Memasuki tahun ketiga, tantangan yang dihadapi masih sama. Kelor masih asing di negeri sendiri, stigma kelor hanya dikonsumsi oleh masyarakat menengah ke bawah masih terus terjadi--sehingga masih kalah bersaing dengan produk nasional yang harganya di bawah dan tentunya telah hadir jauh sebelum produk ini diperkenalkan. Sejumlah upaya bersama masih terus dilakukan Mey Bersama Timor Moringa salah satunya sementara dalam proses pembangunan sekolah lapang kelor, tujuannya agar lebih banyak lagi masyarakat NTT yang teredukasi tentang manfaat, potensi dan peluang bisnis kelor. Termasuk budidaya daun kelor yang potensial untuk menjadi bahan edukasi, agrowisata, dilengkapi fasilitas outbond sehingga secara langsung dapat berdampak nyata bagi kesejahteraan petani local kelor.

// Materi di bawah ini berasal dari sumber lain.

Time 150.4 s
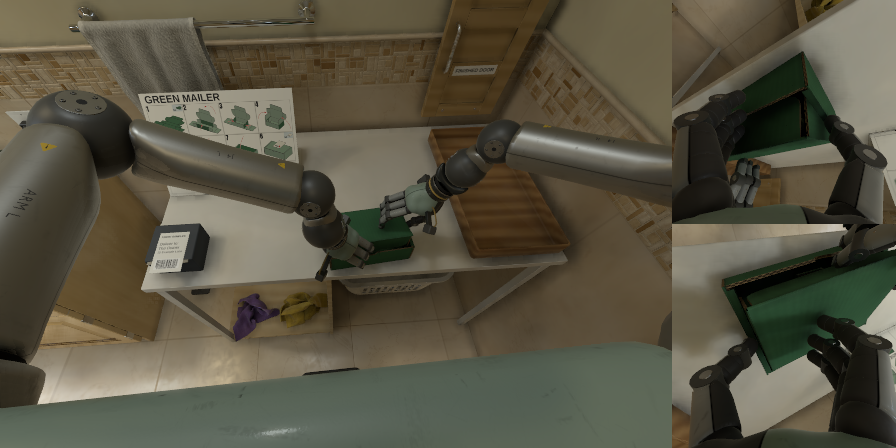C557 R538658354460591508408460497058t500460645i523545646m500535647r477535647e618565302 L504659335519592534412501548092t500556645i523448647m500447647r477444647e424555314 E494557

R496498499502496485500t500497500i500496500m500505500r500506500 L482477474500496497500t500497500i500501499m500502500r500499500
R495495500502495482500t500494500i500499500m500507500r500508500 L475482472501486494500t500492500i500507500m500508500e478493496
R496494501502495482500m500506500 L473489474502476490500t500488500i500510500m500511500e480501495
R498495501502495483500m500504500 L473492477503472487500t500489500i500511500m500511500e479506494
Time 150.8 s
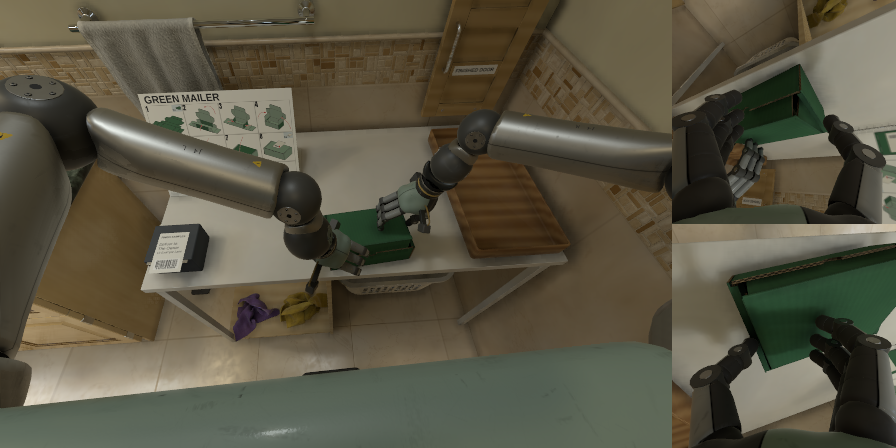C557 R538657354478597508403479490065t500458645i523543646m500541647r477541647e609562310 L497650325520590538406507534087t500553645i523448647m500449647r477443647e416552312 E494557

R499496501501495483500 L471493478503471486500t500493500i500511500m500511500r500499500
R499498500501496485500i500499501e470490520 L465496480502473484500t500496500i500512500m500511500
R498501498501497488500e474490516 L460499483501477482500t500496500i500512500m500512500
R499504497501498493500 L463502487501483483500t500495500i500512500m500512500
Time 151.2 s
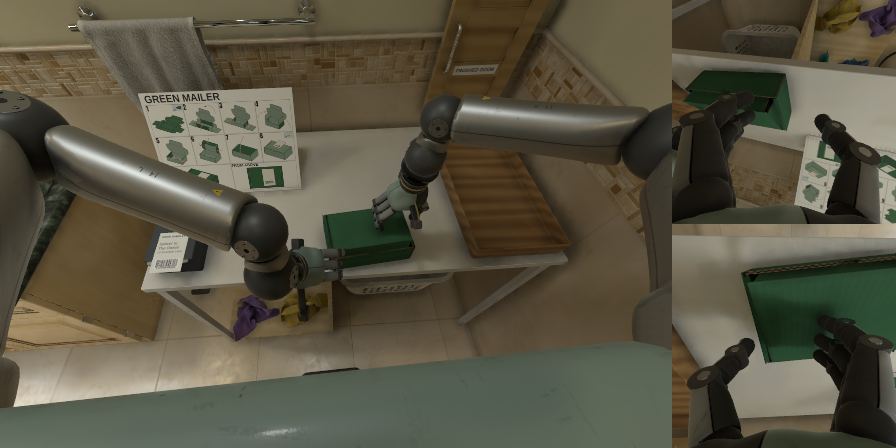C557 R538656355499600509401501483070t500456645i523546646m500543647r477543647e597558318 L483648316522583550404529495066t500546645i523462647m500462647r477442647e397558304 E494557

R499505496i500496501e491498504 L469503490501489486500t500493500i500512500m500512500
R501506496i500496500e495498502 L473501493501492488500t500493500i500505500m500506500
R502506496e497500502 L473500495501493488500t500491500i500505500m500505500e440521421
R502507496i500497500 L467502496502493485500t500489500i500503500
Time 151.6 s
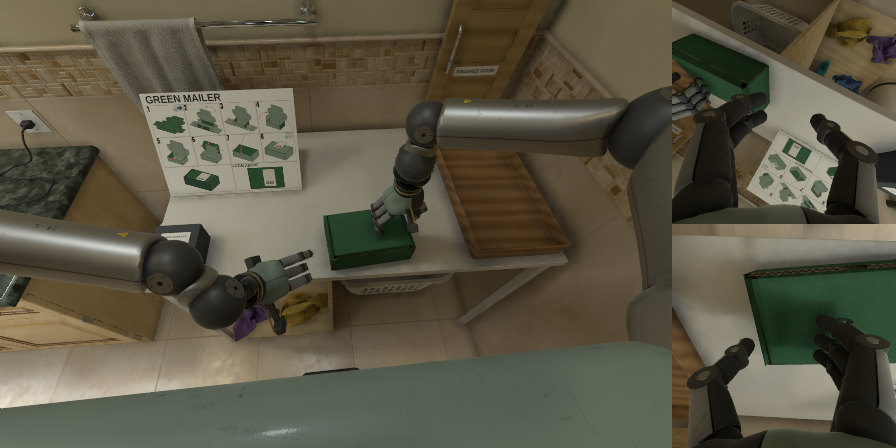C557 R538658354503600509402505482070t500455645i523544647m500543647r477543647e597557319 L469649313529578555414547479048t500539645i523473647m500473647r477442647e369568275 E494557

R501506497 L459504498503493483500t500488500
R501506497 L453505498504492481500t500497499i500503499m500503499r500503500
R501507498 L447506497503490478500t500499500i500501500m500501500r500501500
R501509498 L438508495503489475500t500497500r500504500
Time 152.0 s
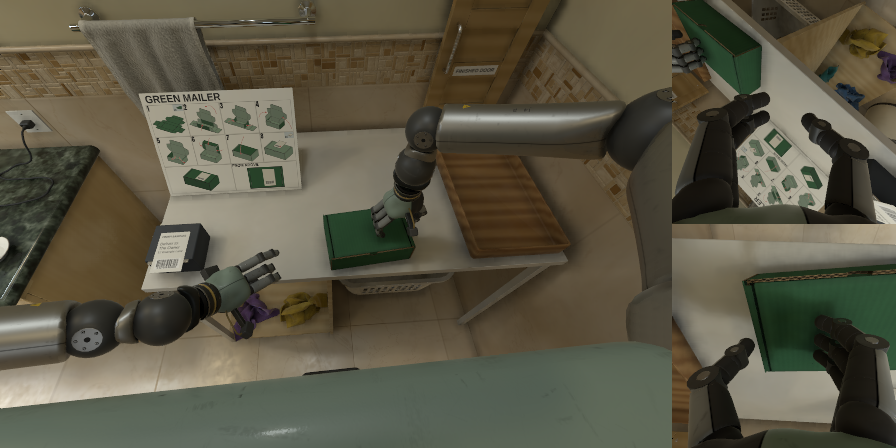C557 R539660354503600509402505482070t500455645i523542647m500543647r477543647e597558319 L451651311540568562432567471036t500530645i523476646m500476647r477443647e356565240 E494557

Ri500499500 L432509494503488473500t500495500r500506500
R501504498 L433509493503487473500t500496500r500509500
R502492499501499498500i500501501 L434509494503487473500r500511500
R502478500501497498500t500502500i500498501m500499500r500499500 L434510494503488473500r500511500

Untuk meraih mimpinya, Mey punya mantra khusus yang terus digaungkan “Mari terus berusaha, terus berkarya, terus menginspirasi menjadi tuan di tanah sendiri Tuhan memberkati”. Mey percaya, selalu ada peluang tercipta di balik setiap permasalahan. Jika kita mampu memanfaatkannya dengan berbuat kebaikan maka berkat Tuhan akan menyertai senantiasa. Semoga menginspirasi.